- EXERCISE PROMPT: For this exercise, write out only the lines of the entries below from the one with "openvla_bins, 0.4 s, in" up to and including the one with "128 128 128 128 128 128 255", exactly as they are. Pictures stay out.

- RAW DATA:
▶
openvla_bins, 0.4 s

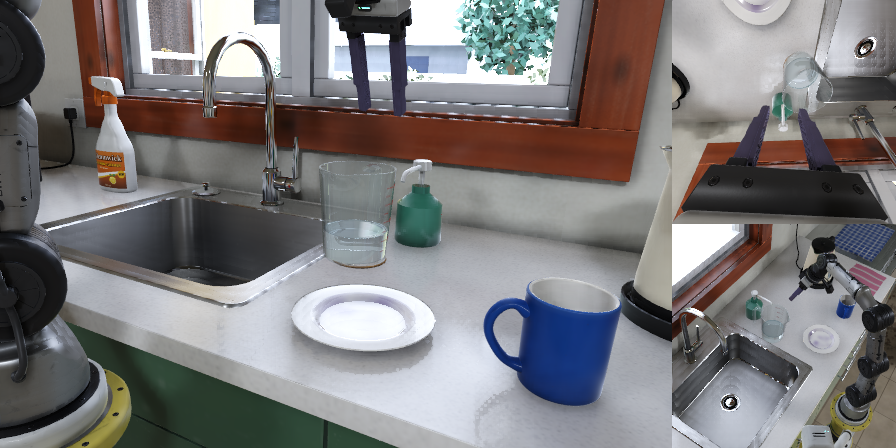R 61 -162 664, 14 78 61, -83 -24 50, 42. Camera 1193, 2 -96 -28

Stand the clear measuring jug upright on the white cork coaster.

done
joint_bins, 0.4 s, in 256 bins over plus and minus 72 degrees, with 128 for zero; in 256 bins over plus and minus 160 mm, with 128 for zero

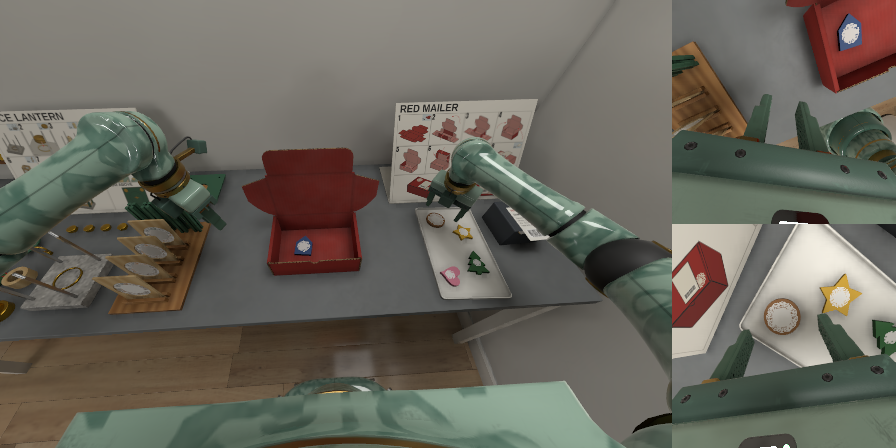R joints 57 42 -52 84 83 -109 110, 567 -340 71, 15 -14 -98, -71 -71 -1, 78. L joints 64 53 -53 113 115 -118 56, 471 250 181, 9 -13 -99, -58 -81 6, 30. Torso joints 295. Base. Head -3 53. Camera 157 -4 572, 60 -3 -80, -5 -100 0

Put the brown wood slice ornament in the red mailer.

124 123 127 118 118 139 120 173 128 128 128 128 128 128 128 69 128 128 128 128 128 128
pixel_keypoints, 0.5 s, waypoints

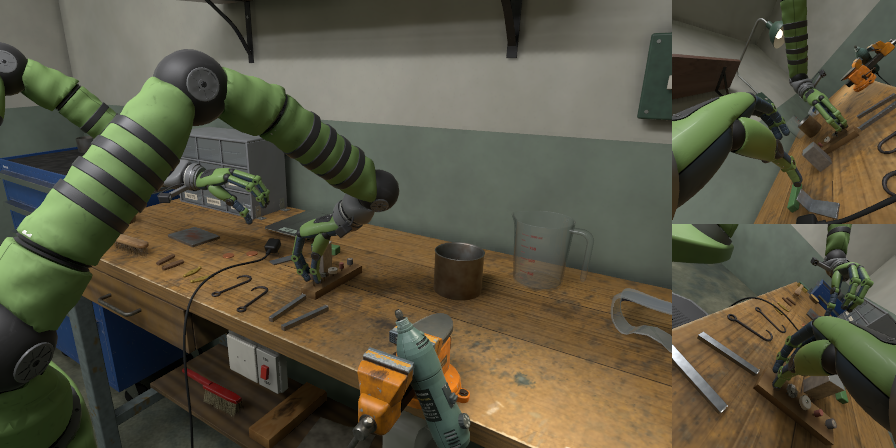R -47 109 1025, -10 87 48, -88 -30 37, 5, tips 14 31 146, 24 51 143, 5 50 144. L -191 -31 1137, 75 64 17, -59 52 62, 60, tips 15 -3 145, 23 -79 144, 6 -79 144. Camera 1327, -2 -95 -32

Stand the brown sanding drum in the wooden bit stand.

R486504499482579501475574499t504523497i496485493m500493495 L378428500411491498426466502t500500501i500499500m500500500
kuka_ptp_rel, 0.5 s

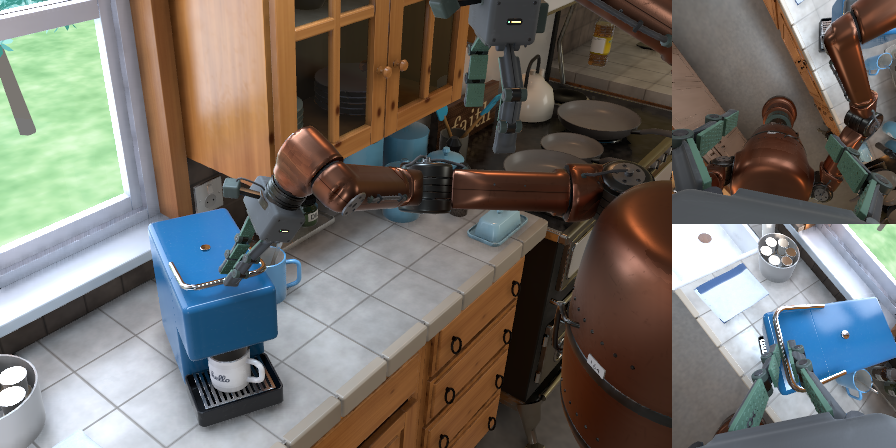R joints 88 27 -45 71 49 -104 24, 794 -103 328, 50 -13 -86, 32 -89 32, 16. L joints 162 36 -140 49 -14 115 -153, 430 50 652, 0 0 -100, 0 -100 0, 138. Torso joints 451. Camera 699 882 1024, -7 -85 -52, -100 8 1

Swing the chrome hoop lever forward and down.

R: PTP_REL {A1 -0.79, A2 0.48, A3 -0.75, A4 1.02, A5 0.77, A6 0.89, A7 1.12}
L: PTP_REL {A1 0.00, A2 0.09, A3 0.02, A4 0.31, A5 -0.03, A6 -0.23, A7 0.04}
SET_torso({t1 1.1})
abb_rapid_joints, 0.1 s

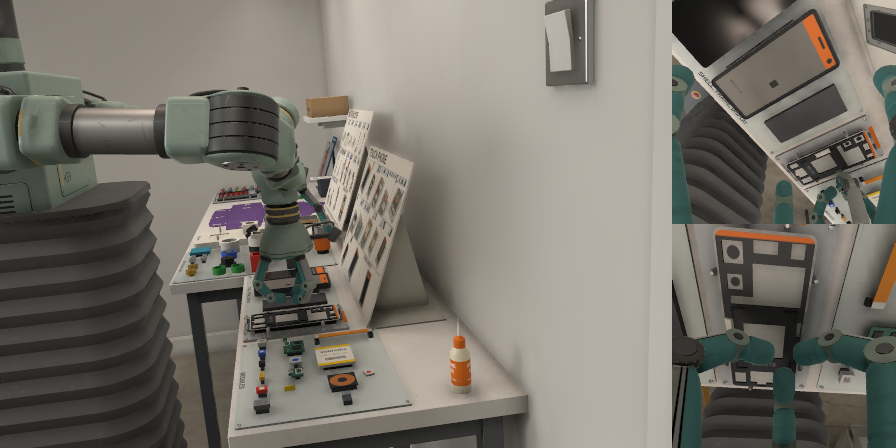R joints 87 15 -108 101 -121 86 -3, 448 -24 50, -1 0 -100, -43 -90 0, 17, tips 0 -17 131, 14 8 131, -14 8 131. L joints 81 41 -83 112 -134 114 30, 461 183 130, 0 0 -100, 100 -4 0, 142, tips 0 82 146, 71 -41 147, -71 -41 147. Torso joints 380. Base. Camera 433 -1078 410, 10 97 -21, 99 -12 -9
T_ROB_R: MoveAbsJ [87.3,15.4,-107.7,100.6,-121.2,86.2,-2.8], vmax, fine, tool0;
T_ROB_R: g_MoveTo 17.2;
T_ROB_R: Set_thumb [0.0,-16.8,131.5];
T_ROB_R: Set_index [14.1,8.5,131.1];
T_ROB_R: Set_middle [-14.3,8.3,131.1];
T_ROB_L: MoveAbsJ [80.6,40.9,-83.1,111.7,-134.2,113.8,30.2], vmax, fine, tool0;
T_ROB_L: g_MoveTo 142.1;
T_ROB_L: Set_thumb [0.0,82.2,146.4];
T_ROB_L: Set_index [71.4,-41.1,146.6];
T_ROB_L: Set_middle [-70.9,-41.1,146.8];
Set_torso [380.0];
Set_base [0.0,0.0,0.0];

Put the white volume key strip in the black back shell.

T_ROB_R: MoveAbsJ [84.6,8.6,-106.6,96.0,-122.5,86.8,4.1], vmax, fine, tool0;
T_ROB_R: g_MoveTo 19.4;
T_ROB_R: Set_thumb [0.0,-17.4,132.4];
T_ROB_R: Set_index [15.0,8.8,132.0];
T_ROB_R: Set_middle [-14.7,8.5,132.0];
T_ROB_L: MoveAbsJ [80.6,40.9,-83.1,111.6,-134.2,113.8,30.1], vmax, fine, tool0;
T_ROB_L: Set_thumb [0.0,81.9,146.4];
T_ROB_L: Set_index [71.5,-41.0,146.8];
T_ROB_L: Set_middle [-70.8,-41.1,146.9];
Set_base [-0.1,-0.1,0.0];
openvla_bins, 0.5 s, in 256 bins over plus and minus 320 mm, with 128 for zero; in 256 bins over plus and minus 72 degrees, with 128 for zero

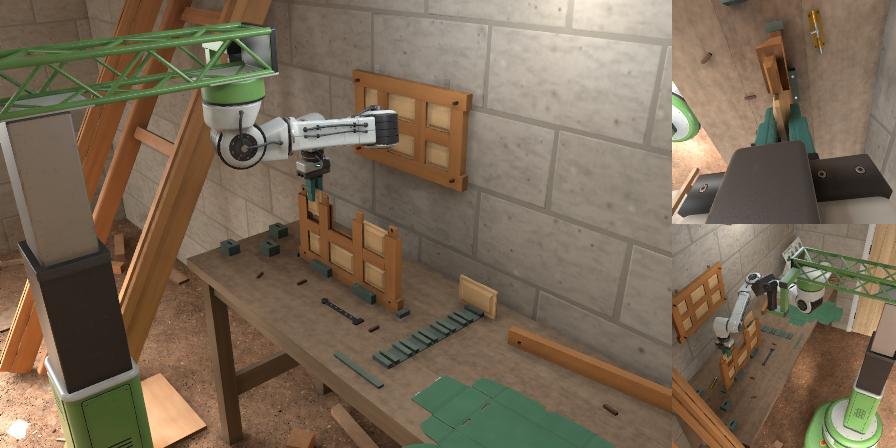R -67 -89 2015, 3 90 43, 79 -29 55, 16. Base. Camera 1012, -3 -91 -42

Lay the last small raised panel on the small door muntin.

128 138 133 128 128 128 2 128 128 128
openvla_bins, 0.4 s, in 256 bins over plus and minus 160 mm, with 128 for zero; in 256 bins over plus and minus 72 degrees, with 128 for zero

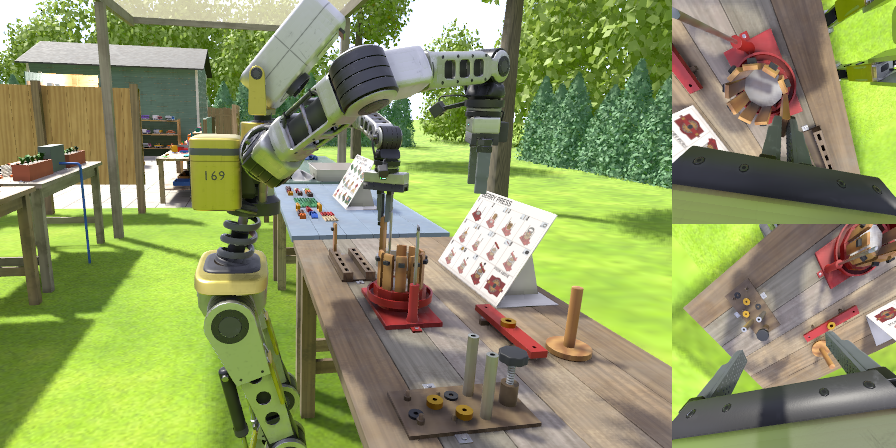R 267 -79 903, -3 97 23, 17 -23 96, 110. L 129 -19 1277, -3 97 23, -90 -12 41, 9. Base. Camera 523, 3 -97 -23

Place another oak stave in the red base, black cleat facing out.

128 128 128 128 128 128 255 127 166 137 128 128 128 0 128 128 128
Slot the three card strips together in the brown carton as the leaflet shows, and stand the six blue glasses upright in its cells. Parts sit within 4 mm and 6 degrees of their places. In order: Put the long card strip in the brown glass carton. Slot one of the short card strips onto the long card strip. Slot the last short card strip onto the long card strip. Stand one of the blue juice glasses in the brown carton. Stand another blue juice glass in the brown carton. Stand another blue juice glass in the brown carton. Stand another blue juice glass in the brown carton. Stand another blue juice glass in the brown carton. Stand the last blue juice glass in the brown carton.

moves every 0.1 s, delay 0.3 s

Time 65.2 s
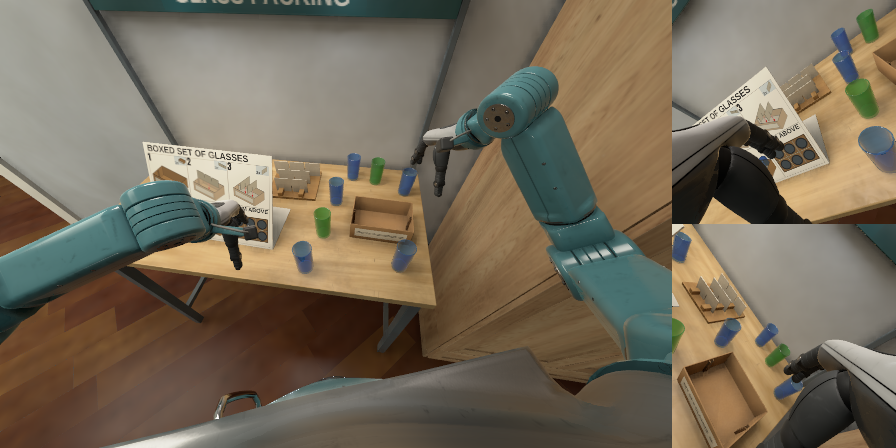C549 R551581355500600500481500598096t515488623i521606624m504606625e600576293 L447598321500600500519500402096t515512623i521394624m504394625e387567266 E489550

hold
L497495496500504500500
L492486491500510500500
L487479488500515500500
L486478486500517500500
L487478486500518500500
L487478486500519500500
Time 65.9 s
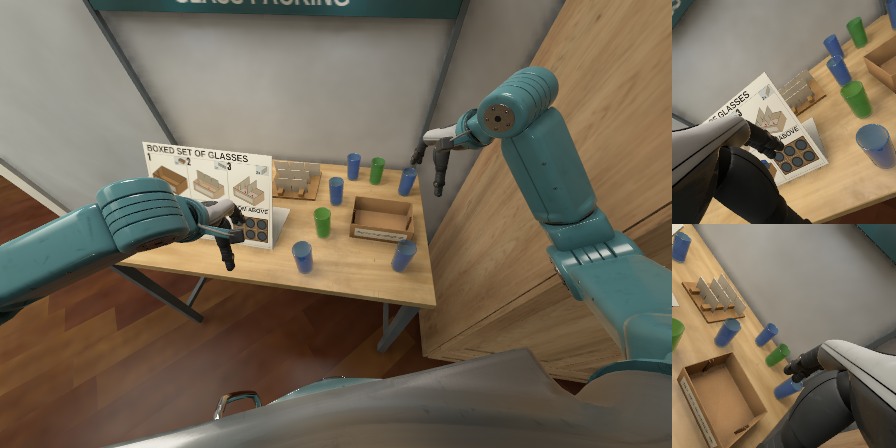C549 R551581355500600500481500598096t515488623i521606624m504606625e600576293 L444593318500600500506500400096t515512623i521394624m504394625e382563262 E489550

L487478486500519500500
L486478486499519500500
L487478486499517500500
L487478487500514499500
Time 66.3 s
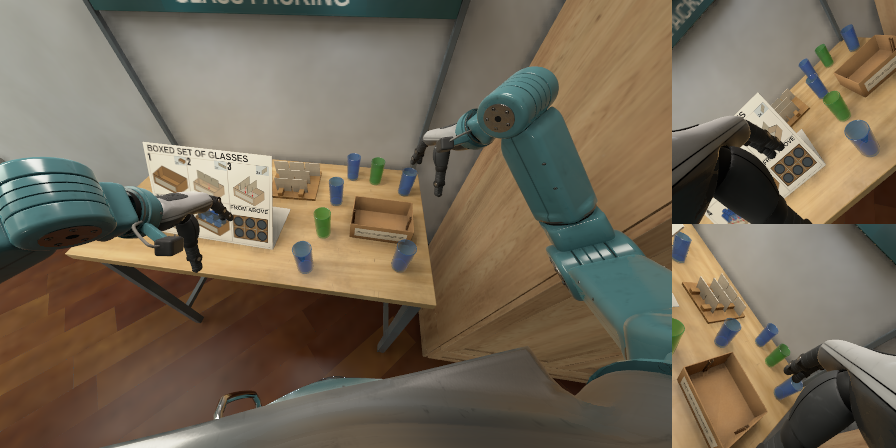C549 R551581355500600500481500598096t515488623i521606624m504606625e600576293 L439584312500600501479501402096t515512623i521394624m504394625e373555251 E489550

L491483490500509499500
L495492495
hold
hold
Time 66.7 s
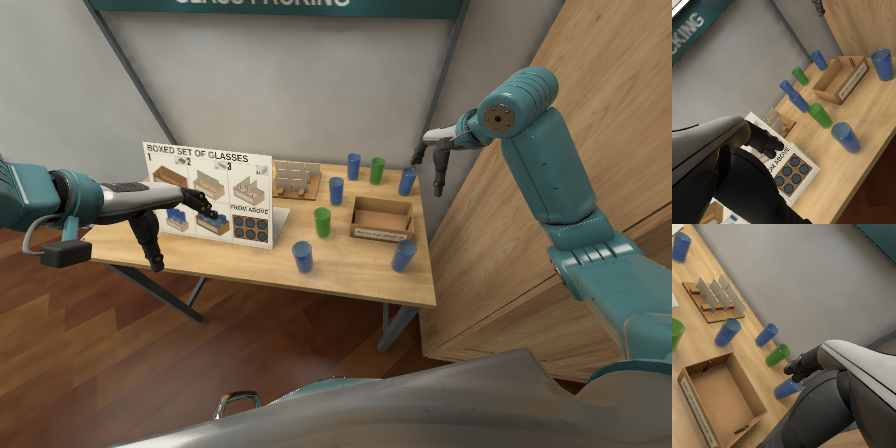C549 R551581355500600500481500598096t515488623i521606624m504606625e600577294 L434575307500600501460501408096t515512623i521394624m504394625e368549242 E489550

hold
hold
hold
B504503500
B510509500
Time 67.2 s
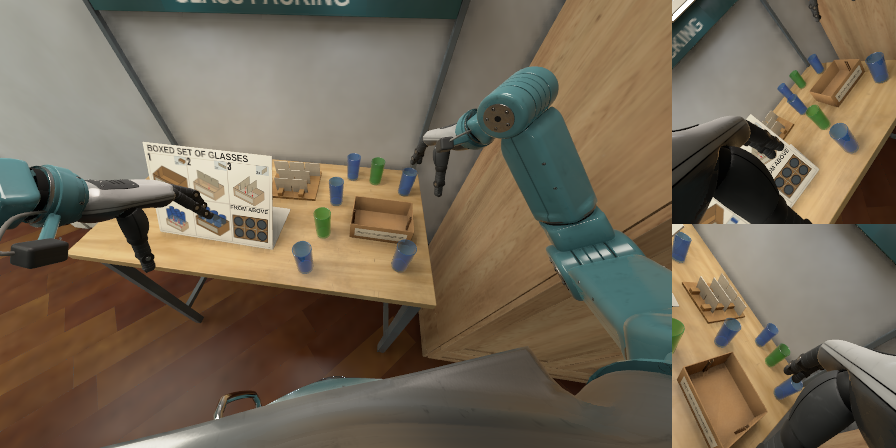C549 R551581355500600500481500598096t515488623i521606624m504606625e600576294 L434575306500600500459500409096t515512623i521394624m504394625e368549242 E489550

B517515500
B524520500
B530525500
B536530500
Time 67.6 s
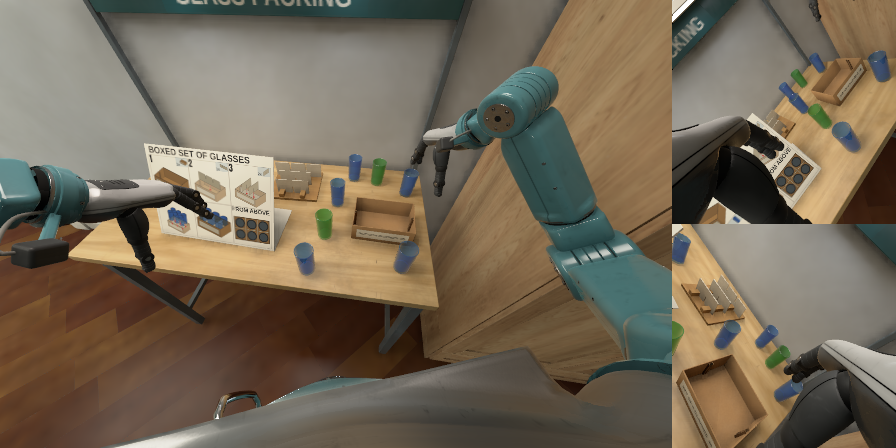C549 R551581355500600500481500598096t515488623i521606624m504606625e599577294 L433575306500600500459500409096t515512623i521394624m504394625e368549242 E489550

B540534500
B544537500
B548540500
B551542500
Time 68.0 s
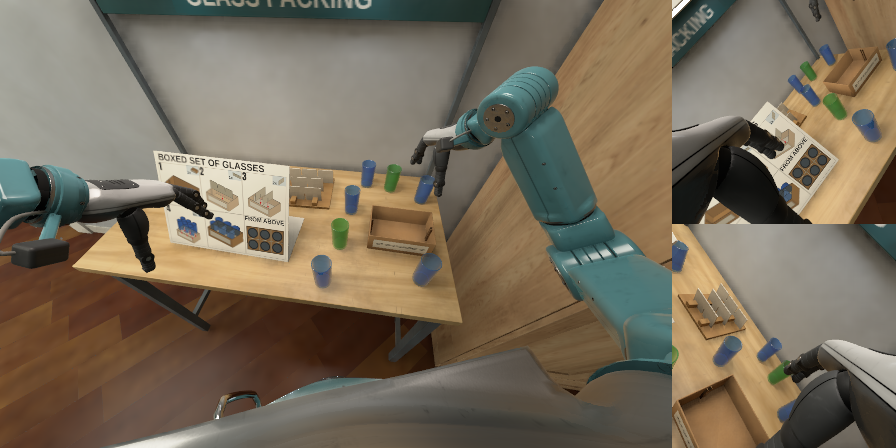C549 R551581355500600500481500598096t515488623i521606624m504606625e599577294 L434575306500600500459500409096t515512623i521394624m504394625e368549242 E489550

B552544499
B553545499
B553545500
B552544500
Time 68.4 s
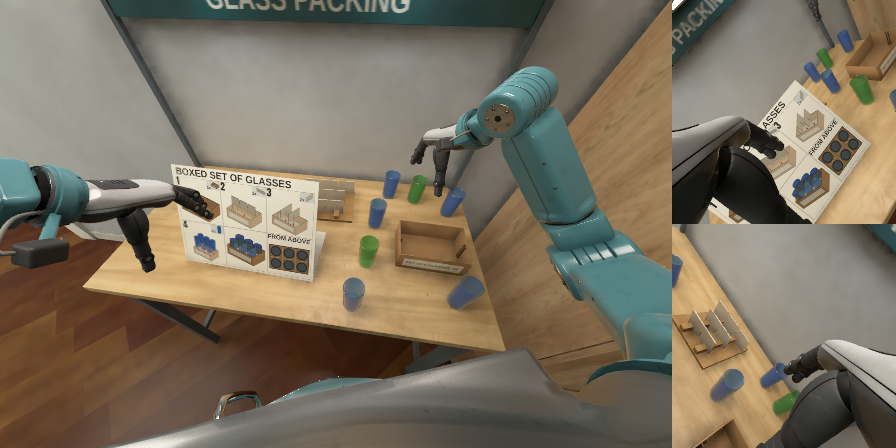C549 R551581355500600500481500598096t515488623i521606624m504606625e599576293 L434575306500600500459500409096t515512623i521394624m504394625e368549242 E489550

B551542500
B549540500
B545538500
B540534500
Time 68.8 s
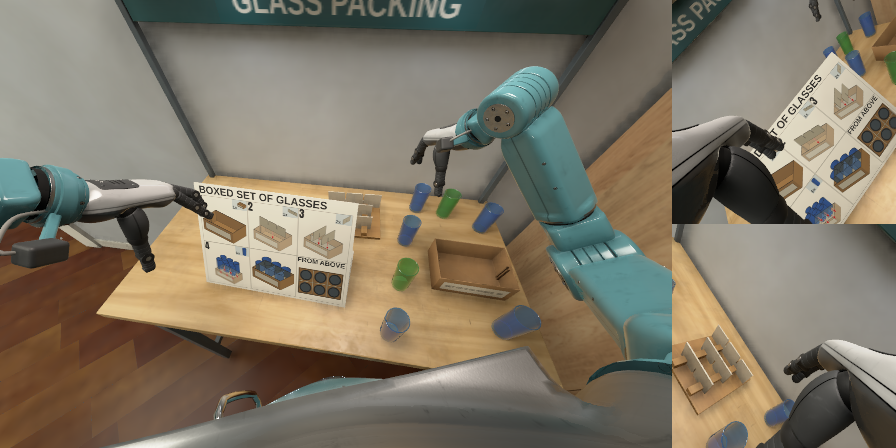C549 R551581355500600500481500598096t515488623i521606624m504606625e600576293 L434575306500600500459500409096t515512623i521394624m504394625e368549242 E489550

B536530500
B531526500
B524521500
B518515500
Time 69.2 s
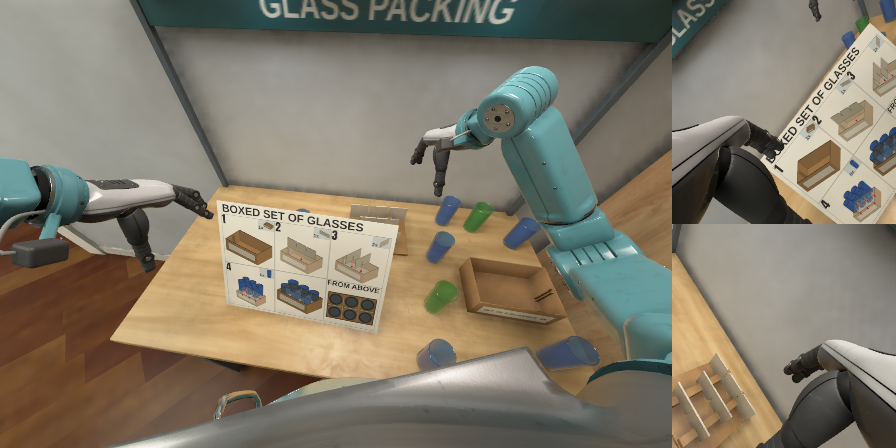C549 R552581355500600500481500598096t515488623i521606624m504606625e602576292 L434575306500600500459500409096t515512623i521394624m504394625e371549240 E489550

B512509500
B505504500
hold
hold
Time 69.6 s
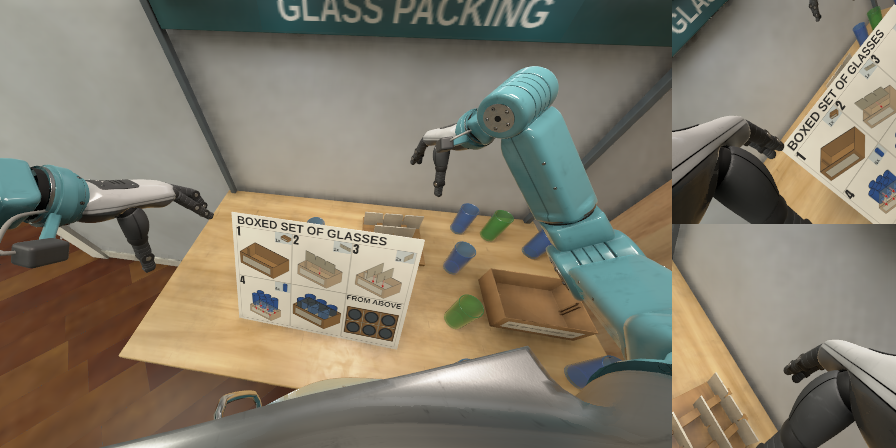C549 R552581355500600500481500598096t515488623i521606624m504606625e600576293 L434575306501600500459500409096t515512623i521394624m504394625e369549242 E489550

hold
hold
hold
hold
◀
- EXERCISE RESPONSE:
openvla_bins, 0.4 s, in 256 bins over plus and minus 160 mm, with 128 for zero; in 256 bins over plus and minus 72 degrees, with 128 for zero

R 267 -79 903, -3 97 23, 17 -23 96, 110. L 129 -19 1277, -3 97 23, -90 -12 41, 9. Base. Camera 523, 3 -97 -23

Place another oak stave in the red base, black cleat facing out.

128 128 128 128 128 128 255 127 166 137 128 128 128 0 128 128 128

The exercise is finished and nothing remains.